Unrelatedly, the Texas LP has a contact list of candidates for this year.

Saturday, March 11, 2006

Woohoo, the Dallas Morning News actually published one.

Letter sent in response to drug-related violence in Laredo and published in this morning's Dallas Morning News:

There's an easy solution to the violence on both sides of the river caused by the Zetas and other drug cartels, a solution that would also save hundreds of millions, if not billions, of taxpayer dollars: legalize drugs.

A little thought and common sense is all it takes to realize that drugs only lead to violence because of their illegality: There are no Colombian coffee cartels or Chilean copper cartels, because cartels are not a viable business model for trading a legal product.

Nigel Watt, president, Highland Park High School Libertarians, Dallas


Monday, March 06, 2006

Federal money comes with strings attached? Who could've guessed?
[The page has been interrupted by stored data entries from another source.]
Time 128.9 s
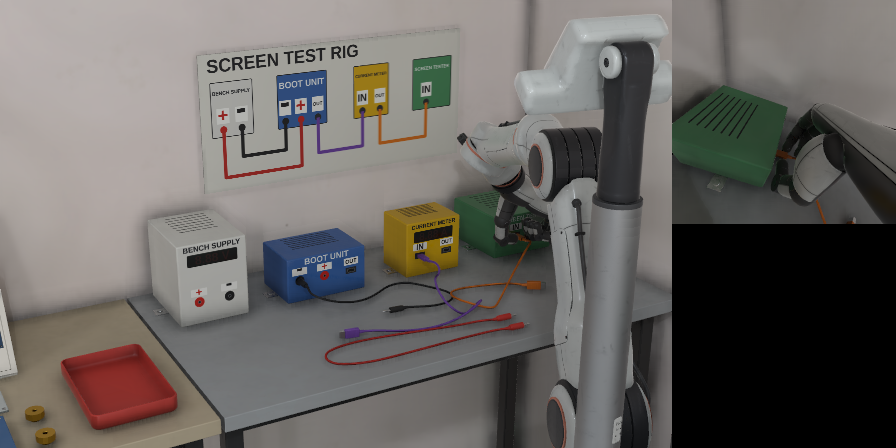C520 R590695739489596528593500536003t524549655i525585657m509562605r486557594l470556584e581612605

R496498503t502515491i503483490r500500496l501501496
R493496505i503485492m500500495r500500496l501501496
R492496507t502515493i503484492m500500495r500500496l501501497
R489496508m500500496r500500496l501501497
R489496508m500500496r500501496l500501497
Supreme Court rules that colleges that accept federal money must allow military recruiters

As much as the various tentacles of the federal government often contradict each other (like the EPA fining the DoE), it's no secret that the government, like any organization, has a set agenda, and part of that agenda is military. So if colleges accept federal money, they've got to accept federal guidelines.

Duh.


Sunday, March 05, 2006

What is this, Pyongyang?

There's some controversy in my part of the Metroplex (Highland Park) about widening the main thoroughfare through the area, Mockingbird Lane. (This Google Map shows the importance of the street.) Due to the small population of Highland Park and the fact that both termini of Mockingbird are in Dallas, most of the traffic on Mockingbird is Dallasite in origin and destination. Currently it's a two-lane streeth throughout Highland Park, which makes it an absolute nightmare to drive on during any reasonable time of day. So recently, the HP Town Council brought up widening the street - only to meet with horror from residents. After some consideration, I've decided that widening the street is in fact a bad idea, because it simply cannot function as a major artery. Houses are built rather close to the street along it, and between Douglas and Armstrong, it's covered by 20-mph school zone around 8AM - inconvenient for anybody trying to get to work. A few recent articles in the Dallas Morning News only strengthened my position, if only because their arguments for widening Mockingbird were obnoxiously populist in nature. So, as usual, I sent them a letter which they won't publish, and they'll print a few more columns against the residents of Highland Park, and all is well.